Transcriptional profiling will also help further investigations into another potential target in our system, IL-6. Polymorphisms in IL-6 and serum levels of IL-6 have been shown to be associated with an increased risk of metabolic syndrome [34, 35]. In addition, studies evaluating the chronic inflammation associated with obesity and increased risk of metabolic syndrome have suggested that IL-6 is an important cytokine released by adipose tissue macrophages [36]. Our data reveal large systemic increases in IL-6 during the course of inflammatory arthritis in ApoE−/− mice. This is similar to data from a French cohort showing a correlation between serum IL-6 levels and both swollen joint count and structural damage to the joint in RA patients [37]. It is also consistent with the success of anti-IL-6 receptor therapy, tocilizumab, in treating RA [38]. However, it is likely that IL-6 is a downstream product of the foamy macrophages as it is not required for the acute STIA model [39]. IL-6 may also propagate the production of foamy macrophages, as in vitro experiments have shown that IL-6 plays a role in increasing lipid uptake by macrophages [40]. Future studies will be needed to determine the requirement for IL-6 in the development of foamy macrophages and their infiltration into the joint and the ability of foamy macrophages to produce IL-6.

Although IL-6 is also an important mediator of cardiovascular disease, its augmentation in arthritic ApoE−/− mice is not associated with a pronounced increase in atherosclerosis. It is possible that the systemic increase in IL-6 is not associated with local production of IL-6 in both the joint and the aorta. It may also be difficult to further enhance atherosclerosis in ApoE−/− mice, which is already at a saturated level due to a combination of both genetic and dietary factors. In support of this assertion, CIA studies performed on ApoE−/− mice show no change in atherosclerosis [41, 42]. Nonetheless this negative data is important to help understand the interplay between the presence of semi-chronic inflammatory arthritis and the development of atherosclerosis.

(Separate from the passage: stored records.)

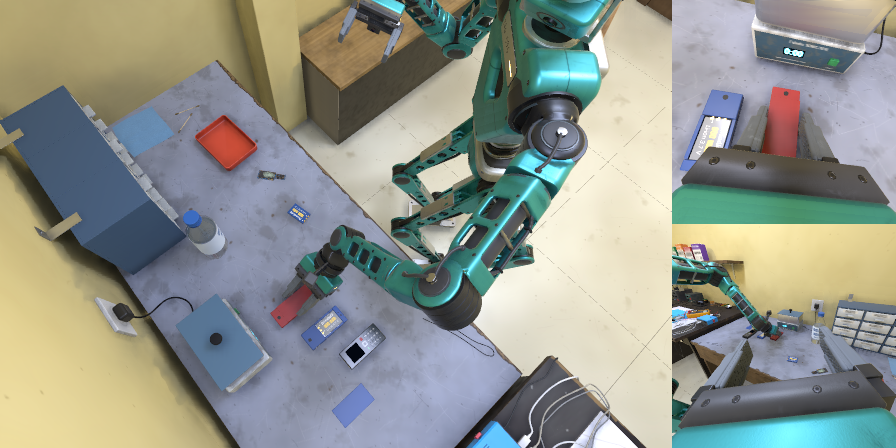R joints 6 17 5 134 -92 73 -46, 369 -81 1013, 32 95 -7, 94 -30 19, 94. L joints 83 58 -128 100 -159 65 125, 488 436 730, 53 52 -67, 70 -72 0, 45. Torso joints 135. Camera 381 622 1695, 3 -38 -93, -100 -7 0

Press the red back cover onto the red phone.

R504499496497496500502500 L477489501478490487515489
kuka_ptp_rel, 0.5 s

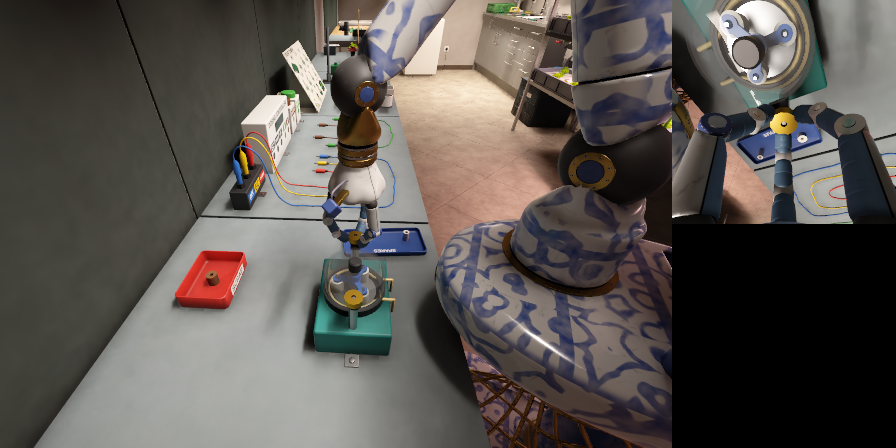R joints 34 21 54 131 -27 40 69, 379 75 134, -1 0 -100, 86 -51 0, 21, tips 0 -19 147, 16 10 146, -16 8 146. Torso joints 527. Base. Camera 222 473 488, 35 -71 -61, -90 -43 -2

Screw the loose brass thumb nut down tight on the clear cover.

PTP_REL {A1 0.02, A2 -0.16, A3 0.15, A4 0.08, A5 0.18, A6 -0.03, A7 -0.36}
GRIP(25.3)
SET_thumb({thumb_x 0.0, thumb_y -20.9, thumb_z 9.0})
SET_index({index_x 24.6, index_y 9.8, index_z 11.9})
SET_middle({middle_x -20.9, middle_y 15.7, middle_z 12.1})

Taken together, these studies demonstrate that ApoE itself has a major effect on the development of arthritis, which may be mediated through the formation of foamy macrophages within the synovium. The identification of foamy macrophages within the inflamed arthritic joint provides a potential mechanistic link between inflammatory arthritis and atherosclerosis. Improved understanding of the connection between arthritis and atherosclerosis is crucial as we evaluate therapies that will not only improve arthritis but also decrease patients’ risk of cardiovascular disease.

Conclusions

The present study examines the relationship between inflammatory arthritis and atherosclerosis. Our model shows that ApoE is essential for limiting the development of semi-chronic inflammatory arthritis. In contrast, the combination of inflammatory arthritis and ApoE deficiency does not enhance atherosclerosis beyond the high level observed in non-arthritic ApoE−/− mice. However, our data provide additional support that factors beyond the absolute levels of lipids may be important for the development of inflammatory arthritis in ApoE−/− mice. Our data also support a critical role for foamy macrophages and IL-6 production in the progression of inflammatory arthritis. Future studies may uncover the dual role for monocytes in the development of atherosclerosis and arthritis in ApoE−/− mice and address the effects of ApoE deficiency on joint foam cell formation, IL-6 production and arthritis development in a cell-type specific fashion.